Immunocompromised patients carry a high risk for invasive fungal disease (IFD), which is associated with high mortality. This is a retrospective chart review of a 4-year experience of amphotericin B lipid complex (ABLC) utilization for the management of suspected IFD at the Hematology/Oncology and Bone Marrow Transplantation unit at Makassed General Hospital, Beirut, Lebanon between January 2011 and December 2014. We focused on treatment strategy, response rate, and adverse drug events associated with ABLC therapy. We also reviewed ABLC indications in international guidelines beyond its Food and Drug Administration approval.
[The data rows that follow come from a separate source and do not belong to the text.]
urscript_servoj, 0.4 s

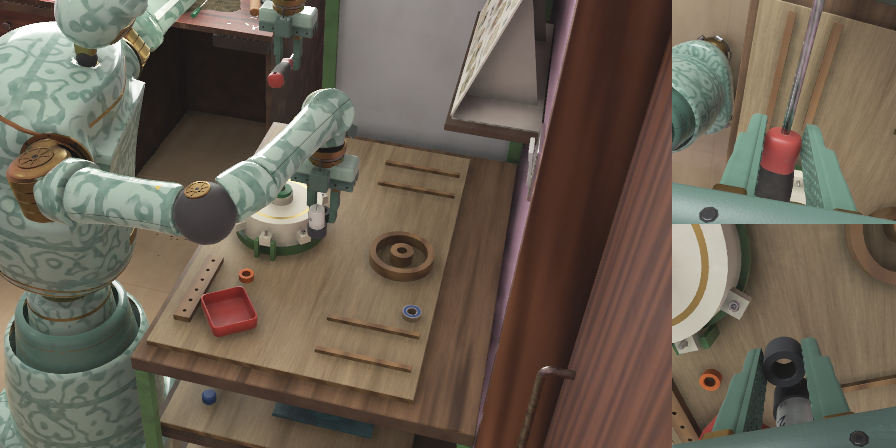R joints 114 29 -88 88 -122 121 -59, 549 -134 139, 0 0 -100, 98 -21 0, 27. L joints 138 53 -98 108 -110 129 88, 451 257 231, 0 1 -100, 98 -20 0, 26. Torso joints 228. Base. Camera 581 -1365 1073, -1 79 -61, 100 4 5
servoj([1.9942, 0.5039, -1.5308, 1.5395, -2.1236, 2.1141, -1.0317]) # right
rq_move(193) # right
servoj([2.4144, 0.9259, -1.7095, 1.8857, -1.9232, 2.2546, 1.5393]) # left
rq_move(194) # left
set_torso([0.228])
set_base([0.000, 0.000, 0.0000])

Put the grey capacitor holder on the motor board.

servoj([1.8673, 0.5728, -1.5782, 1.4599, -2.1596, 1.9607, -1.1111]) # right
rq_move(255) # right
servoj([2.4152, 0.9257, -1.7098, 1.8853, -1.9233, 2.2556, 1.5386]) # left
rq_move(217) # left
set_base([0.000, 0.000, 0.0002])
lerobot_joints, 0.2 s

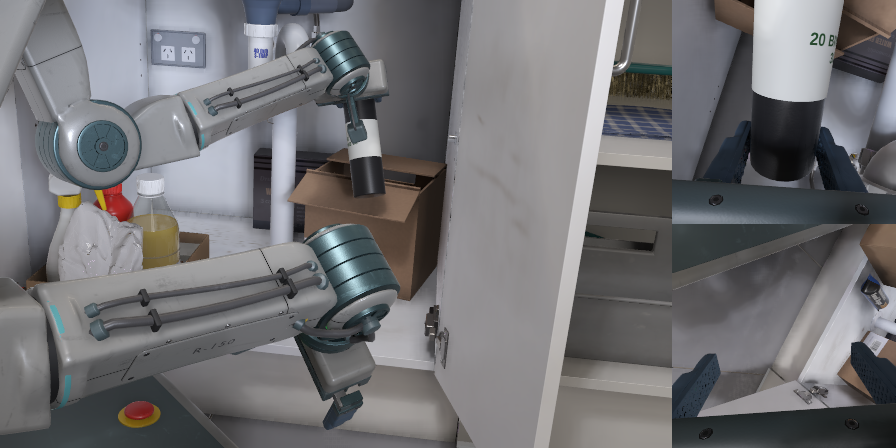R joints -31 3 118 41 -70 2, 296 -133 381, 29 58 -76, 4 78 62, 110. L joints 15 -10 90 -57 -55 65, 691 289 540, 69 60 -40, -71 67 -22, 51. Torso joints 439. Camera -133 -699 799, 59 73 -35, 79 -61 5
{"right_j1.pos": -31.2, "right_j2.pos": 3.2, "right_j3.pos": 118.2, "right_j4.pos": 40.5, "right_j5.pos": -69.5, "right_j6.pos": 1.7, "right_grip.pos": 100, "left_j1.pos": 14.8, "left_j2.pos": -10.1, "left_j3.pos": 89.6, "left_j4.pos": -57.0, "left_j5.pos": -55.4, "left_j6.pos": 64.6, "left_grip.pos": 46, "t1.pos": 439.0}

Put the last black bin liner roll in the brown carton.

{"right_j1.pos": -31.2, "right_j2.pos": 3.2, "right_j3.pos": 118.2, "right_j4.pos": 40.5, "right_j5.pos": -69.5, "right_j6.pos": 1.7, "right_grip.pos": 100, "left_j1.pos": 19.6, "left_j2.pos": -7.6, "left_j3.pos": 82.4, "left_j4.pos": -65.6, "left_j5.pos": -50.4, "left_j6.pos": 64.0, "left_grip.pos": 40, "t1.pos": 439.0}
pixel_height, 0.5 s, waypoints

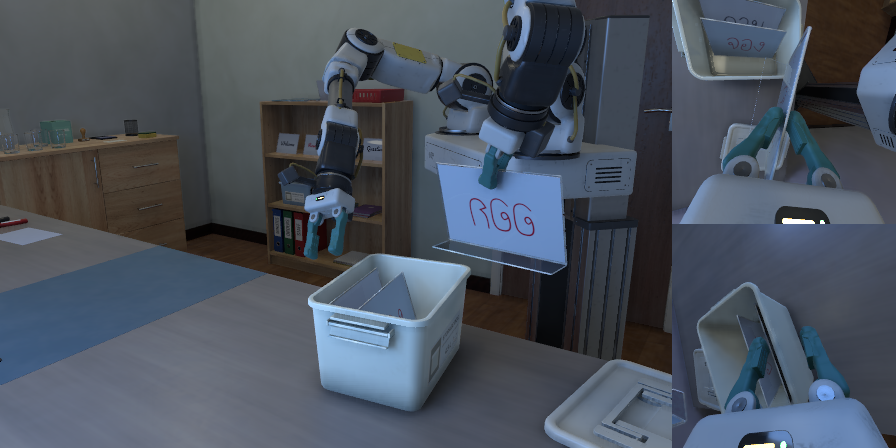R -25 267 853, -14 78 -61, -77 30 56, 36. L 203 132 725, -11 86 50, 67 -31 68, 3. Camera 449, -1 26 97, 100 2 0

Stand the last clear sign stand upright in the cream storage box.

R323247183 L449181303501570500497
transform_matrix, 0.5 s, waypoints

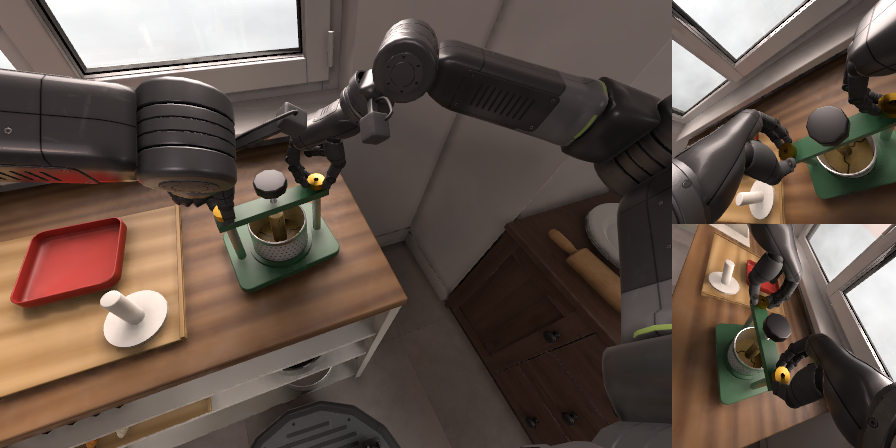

A total of 89 patients received ABLC therapy for suspected fungal infection. Forty-eight percent were treated for a possible fungal infection, 19% for a problable fungal infection, 12% based on hospital guidelines, and 20% based on treating physician's recommendations. The overall response rate was 71%. Nephrotoxicity occurred in 24% of patients and serum creatinine improved in 10% of these patients. Moderate hypokalemia was observed in 61% of the patients and severe hypokalemia in 10% but was corrected in both cases. Hepatotoxicity was observed in 12% of the patients throughout ABLC therapy. Infusion-related reactions were observed in 36% of the patients. There was a decrease in the incidence of these reactions upon using combination of premedication drugs. In this study, ABLC proved to be an effective and safe option in the management of suspected IFD in immunocompromised patients failing previous therapies.

Highlights

  • amphotericin B lipid complex (ABLC) in Suspected Fungal Infections. Immunocompromised patients, including those on cytotoxic chemotherapy and immunosuppressive regimens, which result in severe and prolonged neutropenia in addition to hematopoietic stem cell transplantation (HSCT) recipients, carry a high risk for invasive fungal disease (IFD), which is associated with a high mortality rate [1, 2]

  • The extensive clinical experience obtained with this drug has shown that it is associated with a high risk of treatment limiting toxicity, including infusion-related reactions (IRRs), such as fever and chills, and nephrotoxicity [3]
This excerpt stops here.